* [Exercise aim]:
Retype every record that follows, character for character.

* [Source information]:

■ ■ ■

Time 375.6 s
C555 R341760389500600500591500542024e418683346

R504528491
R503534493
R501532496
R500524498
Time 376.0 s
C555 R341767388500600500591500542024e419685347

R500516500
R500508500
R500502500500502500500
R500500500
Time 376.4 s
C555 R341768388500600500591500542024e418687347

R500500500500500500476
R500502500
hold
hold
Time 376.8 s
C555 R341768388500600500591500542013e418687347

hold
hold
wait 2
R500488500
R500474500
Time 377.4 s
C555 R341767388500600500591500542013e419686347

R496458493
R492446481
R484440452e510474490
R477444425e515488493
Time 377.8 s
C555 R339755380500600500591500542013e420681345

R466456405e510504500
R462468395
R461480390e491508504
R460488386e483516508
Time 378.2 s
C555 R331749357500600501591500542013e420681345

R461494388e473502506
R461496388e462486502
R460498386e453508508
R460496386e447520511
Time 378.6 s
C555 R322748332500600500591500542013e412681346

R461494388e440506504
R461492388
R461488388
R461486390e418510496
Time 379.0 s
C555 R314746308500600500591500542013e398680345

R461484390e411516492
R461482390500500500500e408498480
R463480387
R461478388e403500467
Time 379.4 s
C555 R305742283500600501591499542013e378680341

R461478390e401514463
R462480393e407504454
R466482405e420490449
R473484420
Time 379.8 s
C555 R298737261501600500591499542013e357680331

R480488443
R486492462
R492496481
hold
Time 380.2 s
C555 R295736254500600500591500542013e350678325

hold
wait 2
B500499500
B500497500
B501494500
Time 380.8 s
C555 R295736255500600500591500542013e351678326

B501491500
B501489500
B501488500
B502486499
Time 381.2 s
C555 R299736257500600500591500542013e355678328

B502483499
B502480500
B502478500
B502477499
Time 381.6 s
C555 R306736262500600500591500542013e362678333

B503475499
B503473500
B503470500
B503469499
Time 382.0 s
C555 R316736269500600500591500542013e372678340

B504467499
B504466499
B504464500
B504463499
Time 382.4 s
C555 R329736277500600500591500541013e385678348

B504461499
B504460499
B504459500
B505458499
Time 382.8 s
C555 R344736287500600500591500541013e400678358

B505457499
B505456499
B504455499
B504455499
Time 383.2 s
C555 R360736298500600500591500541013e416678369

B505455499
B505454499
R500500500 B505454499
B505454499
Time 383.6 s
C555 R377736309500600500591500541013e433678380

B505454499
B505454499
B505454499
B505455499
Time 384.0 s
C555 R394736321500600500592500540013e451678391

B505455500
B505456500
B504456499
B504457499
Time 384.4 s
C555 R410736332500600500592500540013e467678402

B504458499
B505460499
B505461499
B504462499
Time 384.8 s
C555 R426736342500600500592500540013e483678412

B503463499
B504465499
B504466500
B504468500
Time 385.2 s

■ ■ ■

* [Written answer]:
Time 375.6 s
C555 R341760389500600500591500542024e418683346

R504528491
R503534493
R501532496
R500524498
Time 376.0 s
C555 R341767388500600500591500542024e419685347

R500516500
R500508500
R500502500500502500500
R500500500
Time 376.4 s
C555 R341768388500600500591500542024e418687347

R500500500500500500476
R500502500
hold
hold
Time 376.8 s
C555 R341768388500600500591500542013e418687347

hold
hold
wait 2
R500488500
R500474500
Time 377.4 s
C555 R341767388500600500591500542013e419686347

R496458493
R492446481
R484440452e510474490
R477444425e515488493
Time 377.8 s
C555 R339755380500600500591500542013e420681345

R466456405e510504500
R462468395
R461480390e491508504
R460488386e483516508
Time 378.2 s
C555 R331749357500600501591500542013e420681345

R461494388e473502506
R461496388e462486502
R460498386e453508508
R460496386e447520511
Time 378.6 s
C555 R322748332500600500591500542013e412681346

R461494388e440506504
R461492388
R461488388
R461486390e418510496
Time 379.0 s
C555 R314746308500600500591500542013e398680345

R461484390e411516492
R461482390500500500500e408498480
R463480387
R461478388e403500467
Time 379.4 s
C555 R305742283500600501591499542013e378680341

R461478390e401514463
R462480393e407504454
R466482405e420490449
R473484420
Time 379.8 s
C555 R298737261501600500591499542013e357680331

R480488443
R486492462
R492496481
hold
Time 380.2 s
C555 R295736254500600500591500542013e350678325

hold
wait 2
B500499500
B500497500
B501494500
Time 380.8 s
C555 R295736255500600500591500542013e351678326

B501491500
B501489500
B501488500
B502486499
Time 381.2 s
C555 R299736257500600500591500542013e355678328

B502483499
B502480500
B502478500
B502477499
Time 381.6 s
C555 R306736262500600500591500542013e362678333

B503475499
B503473500
B503470500
B503469499
Time 382.0 s
C555 R316736269500600500591500542013e372678340

B504467499
B504466499
B504464500
B504463499
Time 382.4 s
C555 R329736277500600500591500541013e385678348

B504461499
B504460499
B504459500
B505458499
Time 382.8 s
C555 R344736287500600500591500541013e400678358

B505457499
B505456499
B504455499
B504455499
Time 383.2 s
C555 R360736298500600500591500541013e416678369

B505455499
B505454499
R500500500 B505454499
B505454499
Time 383.6 s
C555 R377736309500600500591500541013e433678380

B505454499
B505454499
B505454499
B505455499
Time 384.0 s
C555 R394736321500600500592500540013e451678391

B505455500
B505456500
B504456499
B504457499
Time 384.4 s
C555 R410736332500600500592500540013e467678402

B504458499
B505460499
B505461499
B504462499
Time 384.8 s
C555 R426736342500600500592500540013e483678412

B503463499
B504465499
B504466500
B504468500
Time 385.2 s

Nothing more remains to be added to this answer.